Asymptotic distributions

The other question of relevance is the shape of distributions of extreme values. Just as averages tend towards the normal distribution by virtue of the central limit theorem, so extreme value distributions tend towards certain shapes. These may be derived from an idea known as the stability postulate, that the asymptotic distributions are such that they do not change their shape under the smallest (or largest) value transformation. It turns out that there are only six possible types. In medical statistics the two important ones are the exponential distribution (also known as the Poisson traffic law) that governs time to failure or initiation of disease (as in the Vioxx trial) and the Gompertz distribution, which applies to human life duration.

Simple worked example

An electronic component has a constant failure rate of a per hour, what is the failure rate of a system with n such essential components?

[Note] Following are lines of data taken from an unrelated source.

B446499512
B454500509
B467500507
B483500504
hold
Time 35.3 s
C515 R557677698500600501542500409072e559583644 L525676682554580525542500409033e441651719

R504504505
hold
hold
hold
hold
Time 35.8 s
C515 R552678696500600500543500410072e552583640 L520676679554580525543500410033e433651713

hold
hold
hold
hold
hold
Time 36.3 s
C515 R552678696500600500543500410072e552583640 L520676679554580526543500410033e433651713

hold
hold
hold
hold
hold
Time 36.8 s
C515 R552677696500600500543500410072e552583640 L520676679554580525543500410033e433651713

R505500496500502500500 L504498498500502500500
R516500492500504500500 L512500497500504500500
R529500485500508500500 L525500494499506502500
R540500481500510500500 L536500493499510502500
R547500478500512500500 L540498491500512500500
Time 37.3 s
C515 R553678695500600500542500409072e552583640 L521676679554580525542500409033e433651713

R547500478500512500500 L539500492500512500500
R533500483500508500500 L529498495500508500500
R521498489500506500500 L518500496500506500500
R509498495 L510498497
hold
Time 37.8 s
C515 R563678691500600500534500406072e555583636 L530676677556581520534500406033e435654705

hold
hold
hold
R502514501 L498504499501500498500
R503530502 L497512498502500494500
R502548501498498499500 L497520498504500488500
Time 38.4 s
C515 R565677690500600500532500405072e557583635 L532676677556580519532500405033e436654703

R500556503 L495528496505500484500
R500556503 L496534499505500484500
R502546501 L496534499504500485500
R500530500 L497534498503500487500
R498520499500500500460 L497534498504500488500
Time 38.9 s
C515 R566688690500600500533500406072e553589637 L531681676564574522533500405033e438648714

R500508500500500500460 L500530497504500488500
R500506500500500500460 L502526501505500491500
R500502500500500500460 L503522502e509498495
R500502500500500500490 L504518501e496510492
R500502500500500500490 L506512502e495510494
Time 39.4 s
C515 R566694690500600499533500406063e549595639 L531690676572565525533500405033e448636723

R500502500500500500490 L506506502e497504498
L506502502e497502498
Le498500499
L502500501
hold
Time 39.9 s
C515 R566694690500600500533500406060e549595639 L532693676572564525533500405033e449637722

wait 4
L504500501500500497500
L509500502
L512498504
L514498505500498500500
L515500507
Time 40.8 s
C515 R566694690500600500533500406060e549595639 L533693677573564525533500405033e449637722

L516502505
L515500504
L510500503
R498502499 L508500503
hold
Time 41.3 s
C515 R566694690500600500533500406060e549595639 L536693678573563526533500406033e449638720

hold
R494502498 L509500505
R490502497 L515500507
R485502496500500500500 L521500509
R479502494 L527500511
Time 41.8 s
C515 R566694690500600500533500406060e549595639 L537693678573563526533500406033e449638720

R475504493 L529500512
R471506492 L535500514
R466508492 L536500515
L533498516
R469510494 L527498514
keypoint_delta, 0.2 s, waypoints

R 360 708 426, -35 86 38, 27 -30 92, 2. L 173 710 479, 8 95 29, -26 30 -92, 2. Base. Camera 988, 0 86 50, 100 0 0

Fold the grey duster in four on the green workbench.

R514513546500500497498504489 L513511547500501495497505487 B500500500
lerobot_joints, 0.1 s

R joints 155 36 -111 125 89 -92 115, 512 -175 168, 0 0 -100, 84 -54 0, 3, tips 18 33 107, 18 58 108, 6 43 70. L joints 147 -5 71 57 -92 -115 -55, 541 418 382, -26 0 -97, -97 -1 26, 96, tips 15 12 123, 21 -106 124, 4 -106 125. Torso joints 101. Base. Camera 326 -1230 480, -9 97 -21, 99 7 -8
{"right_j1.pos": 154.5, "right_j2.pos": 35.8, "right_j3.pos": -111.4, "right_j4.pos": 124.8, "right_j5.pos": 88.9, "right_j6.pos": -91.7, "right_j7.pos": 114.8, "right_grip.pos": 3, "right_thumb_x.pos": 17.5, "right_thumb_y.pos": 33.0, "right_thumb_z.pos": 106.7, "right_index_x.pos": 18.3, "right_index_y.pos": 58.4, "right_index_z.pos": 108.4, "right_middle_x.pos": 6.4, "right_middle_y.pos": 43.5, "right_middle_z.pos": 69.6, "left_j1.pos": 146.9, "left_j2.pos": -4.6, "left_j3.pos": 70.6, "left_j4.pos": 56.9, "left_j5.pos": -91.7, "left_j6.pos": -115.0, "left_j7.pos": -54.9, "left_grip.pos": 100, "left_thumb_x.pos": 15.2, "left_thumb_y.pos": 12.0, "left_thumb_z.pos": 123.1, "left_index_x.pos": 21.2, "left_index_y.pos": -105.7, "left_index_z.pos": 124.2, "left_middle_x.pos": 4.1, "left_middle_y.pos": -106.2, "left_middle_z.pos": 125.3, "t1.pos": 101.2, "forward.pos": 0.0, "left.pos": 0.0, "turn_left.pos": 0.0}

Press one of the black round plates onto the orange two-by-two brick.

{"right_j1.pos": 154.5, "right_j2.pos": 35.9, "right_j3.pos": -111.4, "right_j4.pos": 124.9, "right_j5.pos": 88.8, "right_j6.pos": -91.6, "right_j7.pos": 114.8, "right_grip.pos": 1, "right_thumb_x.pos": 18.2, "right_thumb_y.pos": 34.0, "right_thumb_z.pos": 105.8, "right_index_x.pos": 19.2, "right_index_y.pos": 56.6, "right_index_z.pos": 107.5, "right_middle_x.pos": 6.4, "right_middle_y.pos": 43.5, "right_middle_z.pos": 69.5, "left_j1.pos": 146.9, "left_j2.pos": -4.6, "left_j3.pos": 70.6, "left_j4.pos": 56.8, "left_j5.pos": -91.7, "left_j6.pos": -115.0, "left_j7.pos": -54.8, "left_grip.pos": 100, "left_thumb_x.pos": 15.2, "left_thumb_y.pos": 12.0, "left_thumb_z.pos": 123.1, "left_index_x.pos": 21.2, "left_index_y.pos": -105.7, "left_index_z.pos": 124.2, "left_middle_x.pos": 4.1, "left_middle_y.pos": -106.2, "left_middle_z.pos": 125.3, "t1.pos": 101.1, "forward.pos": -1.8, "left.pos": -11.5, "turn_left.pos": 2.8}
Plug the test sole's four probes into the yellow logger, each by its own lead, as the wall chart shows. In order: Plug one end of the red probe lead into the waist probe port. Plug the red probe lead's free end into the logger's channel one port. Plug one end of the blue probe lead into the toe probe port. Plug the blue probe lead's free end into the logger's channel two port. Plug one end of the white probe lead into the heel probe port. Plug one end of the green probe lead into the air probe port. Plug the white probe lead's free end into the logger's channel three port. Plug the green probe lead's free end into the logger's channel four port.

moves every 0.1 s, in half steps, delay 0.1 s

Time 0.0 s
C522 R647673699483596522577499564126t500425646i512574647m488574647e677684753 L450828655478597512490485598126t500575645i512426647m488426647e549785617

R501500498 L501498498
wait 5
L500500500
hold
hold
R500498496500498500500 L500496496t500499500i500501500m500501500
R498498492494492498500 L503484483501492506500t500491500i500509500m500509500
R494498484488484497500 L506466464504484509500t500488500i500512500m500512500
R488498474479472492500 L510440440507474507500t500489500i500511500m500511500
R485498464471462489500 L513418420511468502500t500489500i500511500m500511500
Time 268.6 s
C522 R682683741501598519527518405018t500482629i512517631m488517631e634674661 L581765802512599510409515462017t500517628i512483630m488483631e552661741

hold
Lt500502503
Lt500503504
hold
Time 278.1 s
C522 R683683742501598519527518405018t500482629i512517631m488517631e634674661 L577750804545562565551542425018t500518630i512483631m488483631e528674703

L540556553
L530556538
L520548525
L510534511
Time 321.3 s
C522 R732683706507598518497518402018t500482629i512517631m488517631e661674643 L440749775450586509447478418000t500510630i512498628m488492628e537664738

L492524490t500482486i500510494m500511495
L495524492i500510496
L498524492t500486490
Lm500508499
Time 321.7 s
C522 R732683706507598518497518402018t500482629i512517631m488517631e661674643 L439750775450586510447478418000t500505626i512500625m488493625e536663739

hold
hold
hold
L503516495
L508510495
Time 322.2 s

The system has failed if one component fails.

The distribution of times to failure for one component is given by F1(t) = 1-exp(at), see links.

Plugging this into the smallest value transformation above, we get Fn(t) = 1-exp(nat). The shape of the distribution is unchanged, illustrating the stability postulate, and the new failure rate is na.

The calculation is the same for n diseases, assuming the statistical properties are similar.